= Angama (dance) =

Style of dance in Japan's Yaeyama Islands

Angama (アンガマ) or angama odori (angama dance) is a style of dancing that is performed in many communities of Japan's Yaeyama Islands during the Bon Festival, which is known as sōrin (< shōryō (精霊)) in Yaeyama. A related performance is known as mushāma in Hateruma. In Kohama Island, the northern community performs a dance named jiruku while the southern community performs Minma buduri.

==Etymology==
There is no consensus on the etymology of angama. One theory decomposes angama into *an (possibly meaning mother) and *gama (possibly a diminutive suffix). Another theory relates angama to "elder sister" (angwā in Okinawan). Some argue that it might mean "disguise of a mask".

==Nenbutsu practice==
Angama shares its mainland Japanese origin with Okinawa's Eisā. The songs to which people dance are called nenbutsu songs. According to the genealogy of the San'yō lineage, nenbutsu practice was brought from Ryūkyū in 1657 when Yaeyama's samurai leader Miyara Chōjū traveled to Okinawa to pay tribute. It is known from other sources that by that time nenbutsu practice had spread to the capital Shuri–Naha region of Okinawa Island. There were at least two traditions of nenbutsu practice. One was started in the 1600s by Taichū (1552–1639), a Jōdo sect monk from Mutsu Province, and was carried on by his followers in Kakinohana, Naha. The other was performed by the Chondarā, a Shuri-based group of puppeteers, who also had mainland Japanese roots. Folklorist Shinjō Toshio argued that what Miyara Chōjū learned must have been Taichū's one. Sakai Masako, a researcher on folk music, questioned Shinjō's theory. Pointing out that Yaeyama has a larger repository of nenbutsu songs than Okinawa, she presumed multiple origins of nenbutsu songs. It was considered taboo to sing nenbutsu songs out of season.

==Performances==
According to the local historian Kishaba Eijun, angama traditions can be divided into two groups: one is performed by the four samurai communities of Ishigaki Island and the other is of commoners in rural communities and remote islands. He argued that the latter had better preserved its traditional way. In the samurai communities of Ishigaki, a group of people with drums (taiko) and sanshin parades around houses of each village. They enter a house that is surrounded by a larger number of spectators. Once everyone sits, Uya nu Ugun (親の御恩, or Nzō Nenbutsu 無蔵念仏) was sung to mark the beginning, and dancers clap with the beat. Dances and songs alternate with question and answer, in which two masked character Ushumai (old man) and Nmi (old woman) represent ancestral spirits and answer in a humorous way to questions about the afterlife asked by villagers. Kishaba noted that what distinguished samurai's angama from the rural one was that the former was an indoor performance.

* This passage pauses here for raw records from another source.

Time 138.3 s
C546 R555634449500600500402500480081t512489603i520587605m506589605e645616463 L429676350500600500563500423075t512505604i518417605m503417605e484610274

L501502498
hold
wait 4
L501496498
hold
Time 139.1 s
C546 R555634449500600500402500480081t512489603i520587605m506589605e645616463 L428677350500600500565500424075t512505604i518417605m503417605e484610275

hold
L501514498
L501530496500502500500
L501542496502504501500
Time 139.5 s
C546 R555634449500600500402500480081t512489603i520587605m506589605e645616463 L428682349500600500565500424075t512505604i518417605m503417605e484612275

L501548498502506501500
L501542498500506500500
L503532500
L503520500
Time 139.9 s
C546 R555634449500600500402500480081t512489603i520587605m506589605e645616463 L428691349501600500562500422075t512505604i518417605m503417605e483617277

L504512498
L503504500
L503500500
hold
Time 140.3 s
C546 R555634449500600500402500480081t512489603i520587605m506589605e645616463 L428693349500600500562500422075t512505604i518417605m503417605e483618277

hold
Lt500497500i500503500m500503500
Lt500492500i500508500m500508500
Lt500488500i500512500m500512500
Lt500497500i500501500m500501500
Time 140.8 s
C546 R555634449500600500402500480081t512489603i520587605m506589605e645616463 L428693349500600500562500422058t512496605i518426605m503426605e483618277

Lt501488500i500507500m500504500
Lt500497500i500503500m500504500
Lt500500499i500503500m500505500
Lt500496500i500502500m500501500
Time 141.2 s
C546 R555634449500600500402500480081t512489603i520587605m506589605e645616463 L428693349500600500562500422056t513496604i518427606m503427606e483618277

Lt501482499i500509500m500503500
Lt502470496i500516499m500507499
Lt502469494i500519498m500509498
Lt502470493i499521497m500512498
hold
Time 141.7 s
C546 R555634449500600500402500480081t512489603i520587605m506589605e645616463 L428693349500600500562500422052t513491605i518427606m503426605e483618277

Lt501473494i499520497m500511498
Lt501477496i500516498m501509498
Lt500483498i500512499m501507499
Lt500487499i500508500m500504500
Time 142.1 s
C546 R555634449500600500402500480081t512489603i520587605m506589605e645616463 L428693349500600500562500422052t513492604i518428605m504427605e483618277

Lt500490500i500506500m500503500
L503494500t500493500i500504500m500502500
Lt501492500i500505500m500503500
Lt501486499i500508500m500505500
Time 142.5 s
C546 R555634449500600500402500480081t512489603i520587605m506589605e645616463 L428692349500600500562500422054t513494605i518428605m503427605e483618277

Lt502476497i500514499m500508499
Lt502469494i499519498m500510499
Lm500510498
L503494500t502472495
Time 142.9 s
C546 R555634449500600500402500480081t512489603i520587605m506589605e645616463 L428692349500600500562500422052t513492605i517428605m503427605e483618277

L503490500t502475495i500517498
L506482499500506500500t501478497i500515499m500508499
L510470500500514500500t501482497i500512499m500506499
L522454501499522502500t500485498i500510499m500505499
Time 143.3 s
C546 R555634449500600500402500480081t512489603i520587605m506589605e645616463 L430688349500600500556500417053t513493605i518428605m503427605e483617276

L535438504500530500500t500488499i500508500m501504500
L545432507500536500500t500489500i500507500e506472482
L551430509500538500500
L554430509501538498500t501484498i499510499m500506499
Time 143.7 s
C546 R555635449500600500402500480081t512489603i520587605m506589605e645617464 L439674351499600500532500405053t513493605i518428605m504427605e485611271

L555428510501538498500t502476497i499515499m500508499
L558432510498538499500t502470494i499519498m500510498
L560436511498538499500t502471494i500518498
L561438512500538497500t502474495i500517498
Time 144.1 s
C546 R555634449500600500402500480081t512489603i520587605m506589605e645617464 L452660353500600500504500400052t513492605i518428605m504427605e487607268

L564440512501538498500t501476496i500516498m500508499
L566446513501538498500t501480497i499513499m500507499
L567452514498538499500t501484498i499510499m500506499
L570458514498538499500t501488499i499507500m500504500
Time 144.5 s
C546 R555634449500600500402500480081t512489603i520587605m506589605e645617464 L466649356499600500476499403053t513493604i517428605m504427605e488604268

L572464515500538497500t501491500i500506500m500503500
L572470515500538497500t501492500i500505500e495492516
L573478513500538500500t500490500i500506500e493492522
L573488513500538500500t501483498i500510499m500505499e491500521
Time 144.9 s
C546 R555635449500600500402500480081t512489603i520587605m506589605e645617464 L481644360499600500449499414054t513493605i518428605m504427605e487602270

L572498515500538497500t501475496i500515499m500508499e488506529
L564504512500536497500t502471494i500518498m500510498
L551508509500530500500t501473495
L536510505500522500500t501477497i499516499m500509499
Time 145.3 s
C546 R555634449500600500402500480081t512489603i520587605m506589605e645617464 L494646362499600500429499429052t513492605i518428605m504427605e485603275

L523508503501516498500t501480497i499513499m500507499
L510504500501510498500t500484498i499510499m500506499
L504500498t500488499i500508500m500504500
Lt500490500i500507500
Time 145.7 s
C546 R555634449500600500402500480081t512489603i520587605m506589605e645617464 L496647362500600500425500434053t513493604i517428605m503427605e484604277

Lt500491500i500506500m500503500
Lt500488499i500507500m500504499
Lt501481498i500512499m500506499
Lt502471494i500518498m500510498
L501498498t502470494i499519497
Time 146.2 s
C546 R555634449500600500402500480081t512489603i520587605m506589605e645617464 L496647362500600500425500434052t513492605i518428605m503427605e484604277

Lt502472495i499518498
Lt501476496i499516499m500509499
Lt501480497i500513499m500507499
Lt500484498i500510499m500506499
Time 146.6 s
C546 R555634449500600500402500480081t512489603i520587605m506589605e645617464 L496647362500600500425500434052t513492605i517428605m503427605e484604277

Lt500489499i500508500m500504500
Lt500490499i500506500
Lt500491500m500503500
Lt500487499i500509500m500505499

In rural communities, angama dances are performed in the garden. A group of people forms a circle. In the center people sing and play drums, flutes, gongs and sanshin, depending on regional variants, and they are surrounded by male and female dancers. "Shichigwachi Nenbutsu" (七月念仏), "KōKō Nenbutsu" (孝行念仏) and "Chonjon Nenbutsu" (仲順念仏) were mainly sung.